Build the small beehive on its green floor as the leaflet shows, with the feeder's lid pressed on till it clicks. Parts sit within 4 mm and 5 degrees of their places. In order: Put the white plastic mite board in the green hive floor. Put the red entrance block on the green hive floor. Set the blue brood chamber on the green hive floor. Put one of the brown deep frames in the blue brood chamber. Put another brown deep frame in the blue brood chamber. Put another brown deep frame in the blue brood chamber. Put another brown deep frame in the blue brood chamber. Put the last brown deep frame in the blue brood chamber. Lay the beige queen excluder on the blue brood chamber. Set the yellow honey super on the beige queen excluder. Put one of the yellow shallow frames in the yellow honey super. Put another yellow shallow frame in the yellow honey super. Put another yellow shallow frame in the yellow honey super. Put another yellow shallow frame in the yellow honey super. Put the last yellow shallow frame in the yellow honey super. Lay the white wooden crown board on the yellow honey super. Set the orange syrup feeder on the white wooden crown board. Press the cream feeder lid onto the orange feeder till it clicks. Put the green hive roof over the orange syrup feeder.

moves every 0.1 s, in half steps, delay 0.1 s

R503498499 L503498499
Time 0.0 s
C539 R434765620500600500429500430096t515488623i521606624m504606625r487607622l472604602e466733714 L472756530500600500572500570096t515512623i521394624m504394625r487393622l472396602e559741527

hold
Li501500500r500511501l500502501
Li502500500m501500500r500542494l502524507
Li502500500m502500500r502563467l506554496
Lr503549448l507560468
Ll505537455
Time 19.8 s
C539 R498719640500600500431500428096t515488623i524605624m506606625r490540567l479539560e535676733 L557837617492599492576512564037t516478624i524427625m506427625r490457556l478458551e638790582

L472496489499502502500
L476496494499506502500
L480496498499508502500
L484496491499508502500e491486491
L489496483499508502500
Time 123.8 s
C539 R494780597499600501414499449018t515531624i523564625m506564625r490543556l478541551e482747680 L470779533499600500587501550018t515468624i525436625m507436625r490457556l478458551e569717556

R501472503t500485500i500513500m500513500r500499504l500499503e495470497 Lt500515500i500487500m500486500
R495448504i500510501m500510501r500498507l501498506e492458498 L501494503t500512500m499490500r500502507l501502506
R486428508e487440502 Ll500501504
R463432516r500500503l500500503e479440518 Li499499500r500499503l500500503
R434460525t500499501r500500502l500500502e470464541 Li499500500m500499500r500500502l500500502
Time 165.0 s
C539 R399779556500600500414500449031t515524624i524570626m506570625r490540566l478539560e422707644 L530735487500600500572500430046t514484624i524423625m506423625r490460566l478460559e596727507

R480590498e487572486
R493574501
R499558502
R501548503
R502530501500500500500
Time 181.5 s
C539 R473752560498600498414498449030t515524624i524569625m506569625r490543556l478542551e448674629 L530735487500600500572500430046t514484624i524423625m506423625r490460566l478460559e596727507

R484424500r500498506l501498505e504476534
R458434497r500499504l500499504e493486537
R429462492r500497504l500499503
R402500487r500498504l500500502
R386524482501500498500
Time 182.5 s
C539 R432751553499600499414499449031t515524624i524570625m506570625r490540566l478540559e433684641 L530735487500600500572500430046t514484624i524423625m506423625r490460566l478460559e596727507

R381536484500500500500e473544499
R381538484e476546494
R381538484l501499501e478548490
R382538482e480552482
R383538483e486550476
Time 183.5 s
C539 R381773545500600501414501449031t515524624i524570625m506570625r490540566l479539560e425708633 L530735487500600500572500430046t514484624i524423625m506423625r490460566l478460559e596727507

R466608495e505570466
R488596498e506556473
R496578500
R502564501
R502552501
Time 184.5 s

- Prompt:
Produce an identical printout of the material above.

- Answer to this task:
Build the small beehive on its green floor as the leaflet shows, with the feeder's lid pressed on till it clicks. Parts sit within 4 mm and 5 degrees of their places. In order: Put the white plastic mite board in the green hive floor. Put the red entrance block on the green hive floor. Set the blue brood chamber on the green hive floor. Put one of the brown deep frames in the blue brood chamber. Put another brown deep frame in the blue brood chamber. Put another brown deep frame in the blue brood chamber. Put another brown deep frame in the blue brood chamber. Put the last brown deep frame in the blue brood chamber. Lay the beige queen excluder on the blue brood chamber. Set the yellow honey super on the beige queen excluder. Put one of the yellow shallow frames in the yellow honey super. Put another yellow shallow frame in the yellow honey super. Put another yellow shallow frame in the yellow honey super. Put another yellow shallow frame in the yellow honey super. Put the last yellow shallow frame in the yellow honey super. Lay the white wooden crown board on the yellow honey super. Set the orange syrup feeder on the white wooden crown board. Press the cream feeder lid onto the orange feeder till it clicks. Put the green hive roof over the orange syrup feeder.

moves every 0.1 s, in half steps, delay 0.1 s

R503498499 L503498499
Time 0.0 s
C539 R434765620500600500429500430096t515488623i521606624m504606625r487607622l472604602e466733714 L472756530500600500572500570096t515512623i521394624m504394625r487393622l472396602e559741527

hold
Li501500500r500511501l500502501
Li502500500m501500500r500542494l502524507
Li502500500m502500500r502563467l506554496
Lr503549448l507560468
Ll505537455
Time 19.8 s
C539 R498719640500600500431500428096t515488623i524605624m506606625r490540567l479539560e535676733 L557837617492599492576512564037t516478624i524427625m506427625r490457556l478458551e638790582

L472496489499502502500
L476496494499506502500
L480496498499508502500
L484496491499508502500e491486491
L489496483499508502500
Time 123.8 s
C539 R494780597499600501414499449018t515531624i523564625m506564625r490543556l478541551e482747680 L470779533499600500587501550018t515468624i525436625m507436625r490457556l478458551e569717556

R501472503t500485500i500513500m500513500r500499504l500499503e495470497 Lt500515500i500487500m500486500
R495448504i500510501m500510501r500498507l501498506e492458498 L501494503t500512500m499490500r500502507l501502506
R486428508e487440502 Ll500501504
R463432516r500500503l500500503e479440518 Li499499500r500499503l500500503
R434460525t500499501r500500502l500500502e470464541 Li499500500m500499500r500500502l500500502
Time 165.0 s
C539 R399779556500600500414500449031t515524624i524570626m506570625r490540566l478539560e422707644 L530735487500600500572500430046t514484624i524423625m506423625r490460566l478460559e596727507

R480590498e487572486
R493574501
R499558502
R501548503
R502530501500500500500
Time 181.5 s
C539 R473752560498600498414498449030t515524624i524569625m506569625r490543556l478542551e448674629 L530735487500600500572500430046t514484624i524423625m506423625r490460566l478460559e596727507

R484424500r500498506l501498505e504476534
R458434497r500499504l500499504e493486537
R429462492r500497504l500499503
R402500487r500498504l500500502
R386524482501500498500
Time 182.5 s
C539 R432751553499600499414499449031t515524624i524570625m506570625r490540566l478540559e433684641 L530735487500600500572500430046t514484624i524423625m506423625r490460566l478460559e596727507

R381536484500500500500e473544499
R381538484e476546494
R381538484l501499501e478548490
R382538482e480552482
R383538483e486550476
Time 183.5 s
C539 R381773545500600501414501449031t515524624i524570625m506570625r490540566l479539560e425708633 L530735487500600500572500430046t514484624i524423625m506423625r490460566l478460559e596727507

R466608495e505570466
R488596498e506556473
R496578500
R502564501
R502552501
Time 184.5 s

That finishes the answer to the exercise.